Keep detail small. Full JSON belongs in versions.

object_changes stores small timeline entries used by the UI and investigation ranking.

object_changes(
id,
cluster_id,
ts,
object_id,
version_id,
change_family,
path,
op,
old_scalar,
new_scalar,
severity
)

This is not the full diff. It is a query aid.

ingestion_offsets(
cluster_id,
api_resource_id,
namespace,
resource_version,
last_list_at,
last_watch_at,
last_bookmark_at,
status,
error,
updated_at
)

For cluster-scoped resources, namespace is null. For namespaced resources, namespace is null for an all-namespaces watch and set to the namespace name for a namespace-scoped watch. Offsets let the collector resume and make gap detection explicit.

The same table powers watch health:

kube-insight db resources health --errors-only
kube-insight db resources health --stale-after 5m

Health output is intended for humans, automation, and agents to decide whether an evidence answer is based on fresh complete watch data or a partial/stale resource stream.

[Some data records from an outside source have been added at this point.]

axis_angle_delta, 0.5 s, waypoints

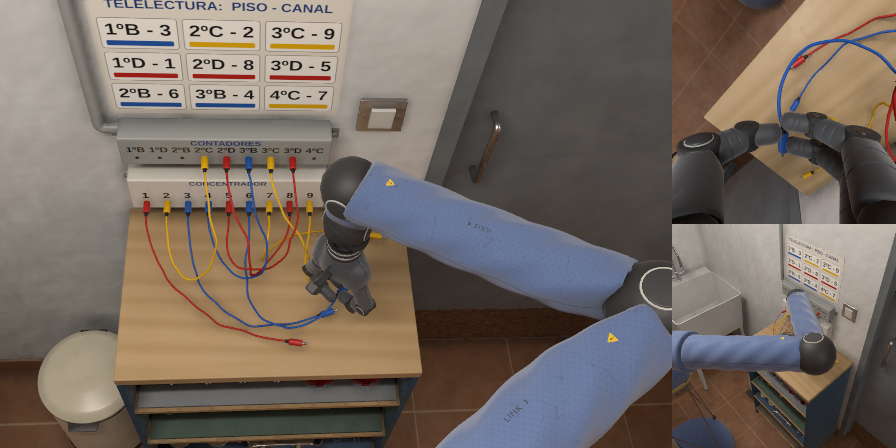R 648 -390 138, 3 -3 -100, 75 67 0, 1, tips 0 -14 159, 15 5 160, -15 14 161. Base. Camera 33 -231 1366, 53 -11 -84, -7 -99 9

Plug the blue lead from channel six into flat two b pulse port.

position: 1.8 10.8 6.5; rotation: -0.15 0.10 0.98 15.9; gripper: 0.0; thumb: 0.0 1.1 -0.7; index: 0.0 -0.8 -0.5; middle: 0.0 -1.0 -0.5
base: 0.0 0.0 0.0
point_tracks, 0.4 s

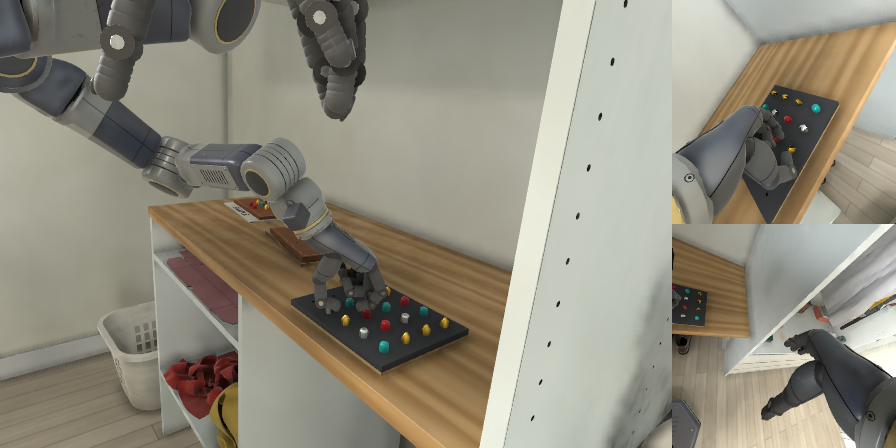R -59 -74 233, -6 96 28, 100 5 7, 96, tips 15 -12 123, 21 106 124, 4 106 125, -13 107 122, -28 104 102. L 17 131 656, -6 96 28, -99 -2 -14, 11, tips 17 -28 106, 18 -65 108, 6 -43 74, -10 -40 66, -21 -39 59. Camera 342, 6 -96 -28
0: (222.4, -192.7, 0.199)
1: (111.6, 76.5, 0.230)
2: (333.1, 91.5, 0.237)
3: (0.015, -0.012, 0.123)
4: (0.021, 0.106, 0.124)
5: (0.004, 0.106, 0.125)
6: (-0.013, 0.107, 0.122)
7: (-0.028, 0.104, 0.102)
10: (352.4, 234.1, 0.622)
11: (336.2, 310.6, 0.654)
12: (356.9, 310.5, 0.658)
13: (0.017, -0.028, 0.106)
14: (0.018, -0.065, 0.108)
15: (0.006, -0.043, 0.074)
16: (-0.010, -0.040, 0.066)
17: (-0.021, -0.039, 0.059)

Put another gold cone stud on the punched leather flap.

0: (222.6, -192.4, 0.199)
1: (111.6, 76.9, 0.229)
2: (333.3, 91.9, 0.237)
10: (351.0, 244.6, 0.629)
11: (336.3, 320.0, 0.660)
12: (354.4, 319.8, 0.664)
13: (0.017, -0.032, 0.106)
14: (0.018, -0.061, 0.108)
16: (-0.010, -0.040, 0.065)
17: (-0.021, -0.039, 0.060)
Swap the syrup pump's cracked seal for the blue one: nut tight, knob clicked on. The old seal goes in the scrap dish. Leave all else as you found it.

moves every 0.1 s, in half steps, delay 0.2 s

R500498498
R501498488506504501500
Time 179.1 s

High-churn watch ingestion creates dead rows and index bloat in SQL backends. Maintenance policy is part of the data model, not an operational afterthought.

Track maintenance runs:

maintenance_runs(
id,
cluster_id,
backend,
task,
started_at,
finished_at,
status,
rows_scanned,
rows_changed,
bytes_before,
bytes_after,
error
)

Required tasks:

compact_versions
compact_edges
purge_retention
rebuild_derived_indexes
vacuum_or_analyze

SQLite should run incremental vacuum when enabled, wal_checkpoint, and ANALYZE after large ingestion or purge jobs. ClickHouse should report active and inactive part footprint, compression ratio, and merge pressure during live profiles. Future OLTP metadata backends such as PostgreSQL or CockroachDB should use their native vacuum/analyze or bloat-management workflows if they are added.